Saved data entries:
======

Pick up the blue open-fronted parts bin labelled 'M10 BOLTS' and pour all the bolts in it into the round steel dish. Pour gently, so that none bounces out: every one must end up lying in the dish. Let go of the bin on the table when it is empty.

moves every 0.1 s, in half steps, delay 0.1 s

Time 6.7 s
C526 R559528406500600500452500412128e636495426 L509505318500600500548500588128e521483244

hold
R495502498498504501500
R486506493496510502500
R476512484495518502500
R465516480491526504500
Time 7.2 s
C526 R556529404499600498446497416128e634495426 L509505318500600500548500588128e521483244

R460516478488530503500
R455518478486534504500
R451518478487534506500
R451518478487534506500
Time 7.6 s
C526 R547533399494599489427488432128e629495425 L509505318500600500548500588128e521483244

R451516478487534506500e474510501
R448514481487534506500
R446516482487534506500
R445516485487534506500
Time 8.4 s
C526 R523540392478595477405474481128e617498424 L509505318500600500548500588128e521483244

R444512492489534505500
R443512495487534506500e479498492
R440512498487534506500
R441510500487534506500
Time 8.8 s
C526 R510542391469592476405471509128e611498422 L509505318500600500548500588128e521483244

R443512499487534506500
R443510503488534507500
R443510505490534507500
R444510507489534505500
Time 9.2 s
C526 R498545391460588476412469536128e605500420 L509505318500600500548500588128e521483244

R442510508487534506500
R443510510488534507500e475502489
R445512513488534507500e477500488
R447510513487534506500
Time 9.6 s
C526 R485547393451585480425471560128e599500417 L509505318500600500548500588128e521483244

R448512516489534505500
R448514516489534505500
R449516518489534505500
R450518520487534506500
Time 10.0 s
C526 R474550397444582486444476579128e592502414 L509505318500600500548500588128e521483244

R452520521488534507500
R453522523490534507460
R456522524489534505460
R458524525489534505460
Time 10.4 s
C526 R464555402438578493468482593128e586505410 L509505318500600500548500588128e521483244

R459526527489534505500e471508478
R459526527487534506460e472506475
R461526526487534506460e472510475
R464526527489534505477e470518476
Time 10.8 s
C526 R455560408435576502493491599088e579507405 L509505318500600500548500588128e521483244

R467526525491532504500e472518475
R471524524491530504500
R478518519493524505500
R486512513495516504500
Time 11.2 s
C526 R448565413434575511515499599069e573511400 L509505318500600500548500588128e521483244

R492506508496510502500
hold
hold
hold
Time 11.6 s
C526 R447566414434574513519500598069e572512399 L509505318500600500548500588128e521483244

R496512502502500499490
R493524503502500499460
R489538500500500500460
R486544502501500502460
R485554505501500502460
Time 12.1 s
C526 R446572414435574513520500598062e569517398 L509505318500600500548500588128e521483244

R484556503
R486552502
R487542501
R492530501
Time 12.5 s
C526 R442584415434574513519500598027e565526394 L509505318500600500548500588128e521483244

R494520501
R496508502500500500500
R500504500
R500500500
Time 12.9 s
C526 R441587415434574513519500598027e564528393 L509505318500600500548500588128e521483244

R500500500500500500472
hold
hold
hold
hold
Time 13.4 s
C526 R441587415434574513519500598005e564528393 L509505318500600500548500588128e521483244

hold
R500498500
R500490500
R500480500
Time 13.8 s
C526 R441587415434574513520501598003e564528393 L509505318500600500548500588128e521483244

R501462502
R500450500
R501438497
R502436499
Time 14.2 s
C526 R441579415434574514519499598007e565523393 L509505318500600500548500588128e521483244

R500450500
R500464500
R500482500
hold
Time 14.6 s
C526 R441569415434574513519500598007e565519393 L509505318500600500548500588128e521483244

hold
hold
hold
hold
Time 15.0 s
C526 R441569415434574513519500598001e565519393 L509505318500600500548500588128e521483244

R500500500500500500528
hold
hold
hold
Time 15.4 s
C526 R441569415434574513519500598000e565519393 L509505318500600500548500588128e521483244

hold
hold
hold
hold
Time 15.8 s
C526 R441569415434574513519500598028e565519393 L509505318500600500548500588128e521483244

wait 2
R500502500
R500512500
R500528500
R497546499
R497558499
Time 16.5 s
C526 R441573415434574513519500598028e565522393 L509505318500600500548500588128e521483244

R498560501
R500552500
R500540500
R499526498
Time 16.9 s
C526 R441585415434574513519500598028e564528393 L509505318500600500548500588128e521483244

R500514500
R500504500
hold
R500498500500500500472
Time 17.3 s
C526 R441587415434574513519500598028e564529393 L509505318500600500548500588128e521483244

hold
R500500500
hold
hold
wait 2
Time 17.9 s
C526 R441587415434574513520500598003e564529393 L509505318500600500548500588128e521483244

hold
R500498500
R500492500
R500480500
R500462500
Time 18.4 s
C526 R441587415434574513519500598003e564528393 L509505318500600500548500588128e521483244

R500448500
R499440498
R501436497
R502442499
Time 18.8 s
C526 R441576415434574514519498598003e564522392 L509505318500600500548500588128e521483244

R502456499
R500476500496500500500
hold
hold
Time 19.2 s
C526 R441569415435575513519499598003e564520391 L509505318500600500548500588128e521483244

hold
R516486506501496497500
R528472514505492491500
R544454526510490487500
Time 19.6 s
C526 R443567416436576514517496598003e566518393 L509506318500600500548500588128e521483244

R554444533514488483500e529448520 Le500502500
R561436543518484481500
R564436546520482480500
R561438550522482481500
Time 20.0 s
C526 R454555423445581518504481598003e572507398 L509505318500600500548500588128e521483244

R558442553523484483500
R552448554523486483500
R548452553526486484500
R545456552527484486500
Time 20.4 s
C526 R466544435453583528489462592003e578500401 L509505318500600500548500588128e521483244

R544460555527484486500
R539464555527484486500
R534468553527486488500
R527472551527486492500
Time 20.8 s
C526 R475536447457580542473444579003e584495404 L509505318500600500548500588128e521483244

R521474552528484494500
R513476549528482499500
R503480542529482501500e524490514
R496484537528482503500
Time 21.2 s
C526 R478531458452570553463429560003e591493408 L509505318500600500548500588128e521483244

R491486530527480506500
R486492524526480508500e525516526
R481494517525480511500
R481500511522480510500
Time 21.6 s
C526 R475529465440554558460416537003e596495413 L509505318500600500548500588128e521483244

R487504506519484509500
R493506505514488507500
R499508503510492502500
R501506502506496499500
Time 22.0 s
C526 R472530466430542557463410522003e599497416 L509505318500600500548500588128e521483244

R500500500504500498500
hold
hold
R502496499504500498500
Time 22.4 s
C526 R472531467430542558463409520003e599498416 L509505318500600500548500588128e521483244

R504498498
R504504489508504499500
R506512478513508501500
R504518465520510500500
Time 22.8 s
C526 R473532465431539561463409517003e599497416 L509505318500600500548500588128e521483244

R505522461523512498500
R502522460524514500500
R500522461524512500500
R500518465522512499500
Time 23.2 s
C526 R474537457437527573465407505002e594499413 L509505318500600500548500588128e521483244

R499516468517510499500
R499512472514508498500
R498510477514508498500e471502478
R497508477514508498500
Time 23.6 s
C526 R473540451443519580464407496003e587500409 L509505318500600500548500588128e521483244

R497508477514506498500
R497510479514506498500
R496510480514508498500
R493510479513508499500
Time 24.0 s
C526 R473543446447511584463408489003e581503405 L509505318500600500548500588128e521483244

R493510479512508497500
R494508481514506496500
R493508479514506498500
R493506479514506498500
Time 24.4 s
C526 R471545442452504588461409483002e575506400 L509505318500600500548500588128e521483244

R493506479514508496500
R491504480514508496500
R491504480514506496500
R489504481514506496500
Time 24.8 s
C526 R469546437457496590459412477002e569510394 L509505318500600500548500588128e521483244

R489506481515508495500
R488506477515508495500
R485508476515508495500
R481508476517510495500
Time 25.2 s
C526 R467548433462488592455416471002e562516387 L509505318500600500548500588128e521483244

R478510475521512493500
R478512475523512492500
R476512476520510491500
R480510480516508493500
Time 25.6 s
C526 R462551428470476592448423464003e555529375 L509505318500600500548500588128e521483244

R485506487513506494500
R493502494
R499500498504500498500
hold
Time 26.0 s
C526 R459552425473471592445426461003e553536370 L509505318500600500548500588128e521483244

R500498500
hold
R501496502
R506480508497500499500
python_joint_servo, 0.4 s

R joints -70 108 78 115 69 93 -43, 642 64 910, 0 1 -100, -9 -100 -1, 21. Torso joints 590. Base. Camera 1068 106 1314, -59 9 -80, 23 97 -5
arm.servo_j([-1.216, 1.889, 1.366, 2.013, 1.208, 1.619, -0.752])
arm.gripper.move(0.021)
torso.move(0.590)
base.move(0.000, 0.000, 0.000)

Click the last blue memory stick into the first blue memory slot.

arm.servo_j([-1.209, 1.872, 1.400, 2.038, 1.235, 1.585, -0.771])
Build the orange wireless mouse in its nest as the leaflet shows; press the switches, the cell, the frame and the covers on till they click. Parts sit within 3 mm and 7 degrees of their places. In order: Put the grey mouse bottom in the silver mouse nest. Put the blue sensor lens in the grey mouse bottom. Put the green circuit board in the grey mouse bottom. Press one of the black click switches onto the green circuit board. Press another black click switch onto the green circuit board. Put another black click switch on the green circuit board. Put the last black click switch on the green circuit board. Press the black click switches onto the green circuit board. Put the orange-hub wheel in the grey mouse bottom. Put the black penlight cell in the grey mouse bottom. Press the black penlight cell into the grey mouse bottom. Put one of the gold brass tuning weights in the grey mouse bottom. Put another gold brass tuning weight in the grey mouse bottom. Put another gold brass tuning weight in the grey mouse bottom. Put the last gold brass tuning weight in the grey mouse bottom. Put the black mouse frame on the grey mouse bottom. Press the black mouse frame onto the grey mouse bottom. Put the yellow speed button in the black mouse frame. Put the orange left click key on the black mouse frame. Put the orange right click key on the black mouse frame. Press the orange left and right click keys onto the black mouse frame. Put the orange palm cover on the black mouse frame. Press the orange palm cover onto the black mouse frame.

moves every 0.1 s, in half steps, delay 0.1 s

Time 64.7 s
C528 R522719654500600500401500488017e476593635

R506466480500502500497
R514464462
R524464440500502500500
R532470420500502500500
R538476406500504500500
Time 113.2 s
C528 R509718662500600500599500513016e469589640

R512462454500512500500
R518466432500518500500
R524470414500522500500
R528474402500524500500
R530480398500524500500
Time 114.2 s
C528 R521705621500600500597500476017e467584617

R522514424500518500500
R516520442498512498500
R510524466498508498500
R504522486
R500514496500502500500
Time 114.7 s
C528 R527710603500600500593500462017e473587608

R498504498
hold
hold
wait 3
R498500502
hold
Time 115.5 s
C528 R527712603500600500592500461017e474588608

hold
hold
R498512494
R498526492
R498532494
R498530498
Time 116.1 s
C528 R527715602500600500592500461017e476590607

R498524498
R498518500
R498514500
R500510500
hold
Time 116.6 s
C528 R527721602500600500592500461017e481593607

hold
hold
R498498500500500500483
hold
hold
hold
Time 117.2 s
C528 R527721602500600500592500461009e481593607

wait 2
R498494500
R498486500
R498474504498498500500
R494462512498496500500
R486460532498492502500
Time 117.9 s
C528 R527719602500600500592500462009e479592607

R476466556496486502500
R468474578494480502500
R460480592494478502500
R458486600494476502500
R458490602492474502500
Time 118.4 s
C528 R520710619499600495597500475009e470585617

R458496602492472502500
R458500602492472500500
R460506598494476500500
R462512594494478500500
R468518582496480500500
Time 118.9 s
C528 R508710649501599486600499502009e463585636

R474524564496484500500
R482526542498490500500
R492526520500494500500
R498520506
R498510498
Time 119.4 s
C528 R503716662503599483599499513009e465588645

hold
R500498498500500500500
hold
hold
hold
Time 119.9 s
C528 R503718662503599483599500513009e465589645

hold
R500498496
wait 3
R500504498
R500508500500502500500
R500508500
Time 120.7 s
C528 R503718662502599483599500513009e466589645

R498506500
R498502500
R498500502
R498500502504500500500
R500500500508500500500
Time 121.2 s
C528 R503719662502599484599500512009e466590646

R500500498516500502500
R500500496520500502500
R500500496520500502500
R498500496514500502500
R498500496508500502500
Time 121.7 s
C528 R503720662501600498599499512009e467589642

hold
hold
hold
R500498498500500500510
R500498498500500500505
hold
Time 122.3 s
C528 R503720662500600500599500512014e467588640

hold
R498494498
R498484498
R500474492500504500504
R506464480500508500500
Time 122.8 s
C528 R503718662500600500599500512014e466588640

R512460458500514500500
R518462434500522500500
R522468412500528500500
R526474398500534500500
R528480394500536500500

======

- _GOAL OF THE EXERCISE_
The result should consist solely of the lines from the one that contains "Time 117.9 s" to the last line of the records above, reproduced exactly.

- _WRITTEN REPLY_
Time 117.9 s
C528 R527719602500600500592500462009e479592607

R476466556496486502500
R468474578494480502500
R460480592494478502500
R458486600494476502500
R458490602492474502500
Time 118.4 s
C528 R520710619499600495597500475009e470585617

R458496602492472502500
R458500602492472500500
R460506598494476500500
R462512594494478500500
R468518582496480500500
Time 118.9 s
C528 R508710649501599486600499502009e463585636

R474524564496484500500
R482526542498490500500
R492526520500494500500
R498520506
R498510498
Time 119.4 s
C528 R503716662503599483599499513009e465588645

hold
R500498498500500500500
hold
hold
hold
Time 119.9 s
C528 R503718662503599483599500513009e465589645

hold
R500498496
wait 3
R500504498
R500508500500502500500
R500508500
Time 120.7 s
C528 R503718662502599483599500513009e466589645

R498506500
R498502500
R498500502
R498500502504500500500
R500500500508500500500
Time 121.2 s
C528 R503719662502599484599500512009e466590646

R500500498516500502500
R500500496520500502500
R500500496520500502500
R498500496514500502500
R498500496508500502500
Time 121.7 s
C528 R503720662501600498599499512009e467589642

hold
hold
hold
R500498498500500500510
R500498498500500500505
hold
Time 122.3 s
C528 R503720662500600500599500512014e467588640

hold
R498494498
R498484498
R500474492500504500504
R506464480500508500500
Time 122.8 s
C528 R503718662500600500599500512014e466588640

R512460458500514500500
R518462434500522500500
R522468412500528500500
R526474398500534500500
R528480394500536500500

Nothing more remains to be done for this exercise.